The conference must not be recorded for publication or broadcast. At this time, it's my pleasure to hand over to Mike Ellison, CEO of WAT Group and Mr. Andreas Leutenegger, CFO. Please go ahead, gentlemen.
So good morning, ladies and gentlemen. This is Mike Allison speaking. Welcome to our trading update for Q1 'eighteen. As you heard, Andreas Leutenegger, our CFO is with me, as is Michel Gerber from Investor Relations. So this is my first earnings release as new CEO, a trading update.
It's always good to start with good news. Things continue to look positive in all our market segments. And that really hasn't changed since the 2017 update we gave a few weeks ago. So let me start with some of the headline numbers and then I'll say a little bit about each segment. Q1 order intake was $215,000,000 up 18% year on year.
And net sales were just shy of $198,000,000 which was an increase of 20%. This 20% includes a negative 3% for FX impact. So, overall, it's a pretty positive start and in line with the guidance we provided a few weeks ago. We also continue to have strong order backlog and this grew 10.8 percent to $183,000,000 Looking at the individual segments, the valves segment reported net sales growth in the Q1 of 20% to 159,000,000 dollars Net sales grew 22% in Global Service to $27,000,000 while the Industry segment net sales were up 18% to $12,000,000 Evals accounted for 81% of our net sales in the 1st quarter with service at 13% and the industry at 6%. Looking a little bit deeper into our valve business, some key spec wins allowed us to report higher sales in each segment.
Semi reached record levels. Display and solar also had substantial growth, especially as we recorded a very key win in a major Chinese solar project. As you can see in the press release, general vacuum also had a strong quarter as we addressed some of the capacity issues that had hindered us in previous quarters. And this now gives us a better sales in all units compared to the Q1 a year earlier. The retrofit business, which now represents about a third of our global service sales, that grew faster as customers continue to upgrade the large installed base of valve valves.
And that really reflects the ongoing technology improvements we're making in our valves, especially around contamination management with the latest products, because that gives our customers a significant yield impact by upgrading to the latest generation. The spare parts business approximately 50% of segment sales continue to benefit from the growth in semiconductor and display manufacturing and the maintenance business remains about the same level as Q1 2017. So let me now comment a little bit on some of the market segments. The semiconductor market continues to look strong with the supply demand drivers pretty much in balance. Chip pricing is still above historical levels and most of our customers and their customers are reporting a very strong financial performance.
Just last week, I visited a large Japanese OEM during a trip to Asia, and they were seeing pretty robust demand from all the key device segments. I try to get around the top three customers very frequently, not just from a relationship standpoint, but also to stay on top of the key technology challenges and to help the teams with key partnerships. This is really key to keep our focus on new technology design wins. Also the week before, had a visit here in Hyde from 1 of the top U. S.

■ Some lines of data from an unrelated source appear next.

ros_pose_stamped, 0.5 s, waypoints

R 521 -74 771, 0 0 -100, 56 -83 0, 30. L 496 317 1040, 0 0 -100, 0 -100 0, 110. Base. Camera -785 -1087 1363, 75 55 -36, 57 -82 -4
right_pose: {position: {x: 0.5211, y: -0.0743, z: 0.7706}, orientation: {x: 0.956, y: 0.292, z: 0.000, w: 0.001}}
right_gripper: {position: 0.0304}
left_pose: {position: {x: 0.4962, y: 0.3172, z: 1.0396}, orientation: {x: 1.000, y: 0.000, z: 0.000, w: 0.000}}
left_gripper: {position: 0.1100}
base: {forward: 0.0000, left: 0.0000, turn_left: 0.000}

OEMs and really got the same outlook for 'eighteen. I think the first half driven by DRAM and Logic and then flash improving again in the second half of the year. Of course, there's a lot of critical projects sitting on the Q4, Q1 boundary that could fall either side of the fiscal year. So it's difficult to forecast exactly the total outlook. But overall, very positive and we retain our previous guidance of 15% to 20% growth.
The display market also looks to be doing well. There's a record number of Gen 10.5 projects on the horizon. In the AMOLED sector, not so positive. The investment delays that are reported last month have really not worked through the system yet and mainly driven by the disappointing sales of the iPhone X. So I think it's going to take some time before we get more clarity on the AMOLED future.
In the general vacuum space, continues on a positive trend, as I said earlier. And we have some key new orders in the aerospace sector as well as winning some key tenders in R and D fields. The industry segment also had growth in orders and sales driven mostly by our bellows business in the automotive sector. That's really coming around with stronger petrol sales versus diesel as our components used in petrol engines and as well as positive developments in other sectors. So moving on now to capacity, we've had a lot focus on that since last year as you know.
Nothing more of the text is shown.